Why I wasn’t listened to at the beginning to spare people all the effort of trying to fix a broken schedule I’ll never understand. If the other teachers resent the fact that I’m using my contract as a way to get what I want, they need to understand that someone with my teaching experience is an asset that helps the school in more ways than just teaching. That’s why I don’t mind helping make impromptu lessons or develop speaking tests without much prior notice. I’m showing them I’m worth the hassle. If they don’t like it, we’ll see what needs to happen so we can both be happy. What won’t happen is me getting stuck in a bad schedule. My time is too valuable for that.

Just play dumb

Korean life No Comments »

We have a government office that handles paperwork we occasionally need to prove things, file things, or to make things official in our very own neighborhood. The place is set up like a bank, with people at stations that look things up on computers and print out the paperwork you need to file. You can wait and use one of the free (!) vibrating massage chairs as they copy and stamp the paperwork with their red ink legal stamp pads. It’s also air conditioned and functions as a community center, so occasionally the walls will be rumbling with aerobic music as people exercise on another floor. It’s a nice place to go to get paperwork done, but I avoid it because no one can speak English there, and all the paperwork is "Korean Only" sorts of things that I can’t legally do myself. Since I don’t have the same legal status as Koreans do, most of the time the paperwork is left up to my wife.

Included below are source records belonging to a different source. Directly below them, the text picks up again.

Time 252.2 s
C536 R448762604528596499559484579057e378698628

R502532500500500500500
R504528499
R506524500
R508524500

Since tomorrow is my pay day, and my wife needed to teacher her last week of intensive morning classes, I was the only one available to go to the local government office today to get some sort of paper my director claimed I needed for tax purposes. I didn’t know what the paper said, what it was about, or why I really needed it. All I know was I was handed a hand written note and my wife’s Korean ID and told to go there to get the paper as she went to work. Any reason to get out of the house is a good one, even if I am simply a messenger.

I was assured that the people in the office would be on the lookout for me. My wife said, when she handed me the papers, that she would call ahead and tell them, "Look for a clueless guy with a note from me and give him the paper he needs. He’s my husband and can’t speak Korean well enough to fill out this sort of paperwork on his own." The note she gave me basically said the same thing.

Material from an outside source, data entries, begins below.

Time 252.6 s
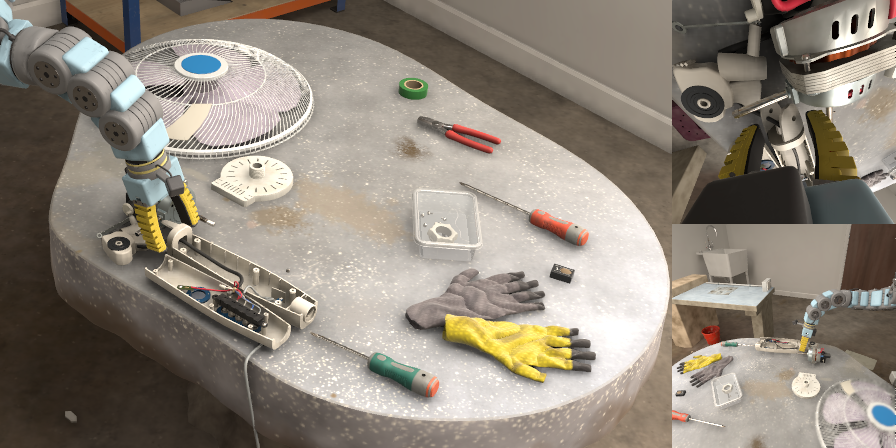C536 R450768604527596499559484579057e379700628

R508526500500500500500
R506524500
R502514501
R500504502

When I got to the office, I walked up, presented my note, presented the Korean ID, and waited. Whatever was supposed to happen when I had preformed this task didn’t come into being. The guy sort of looked at me, looked at the ID, then asked me for my wife’s phone number. She hadn’t called yet, and she was in class! He couldn’t get in touch with her. I fully expected to be told to get in touch with her to prove everything was legitimate before I could be given what I needed.

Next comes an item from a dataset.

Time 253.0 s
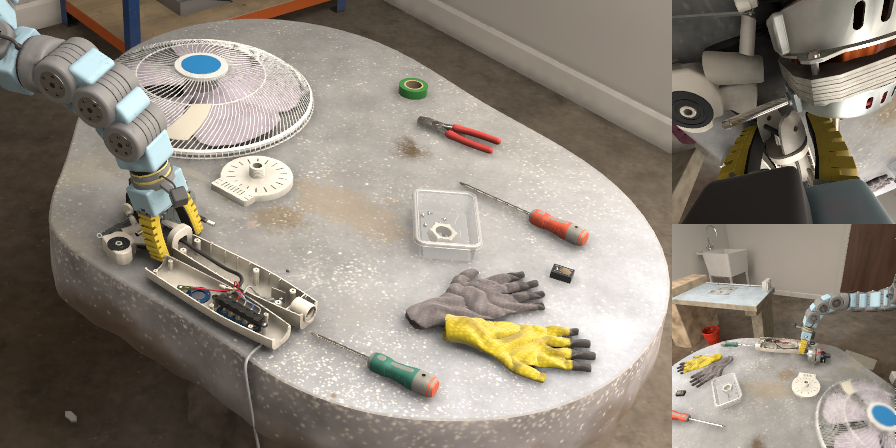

He asked for my foreigner ID, which was odd. It turns out he was trying to confirm my story. I think he looked up my marital status to see if our names matched.

I eventually got the paperwork. What pushed him over the edge, I think, was the fact that If I wasn’t the person I was claiming to be, who wrote the letter explaining why I was there?  I still needed someone to write the note that explained who I was, and why I needed the paperwork, because it was clearly beyond my ability.

Once again, playing dumb has saved me.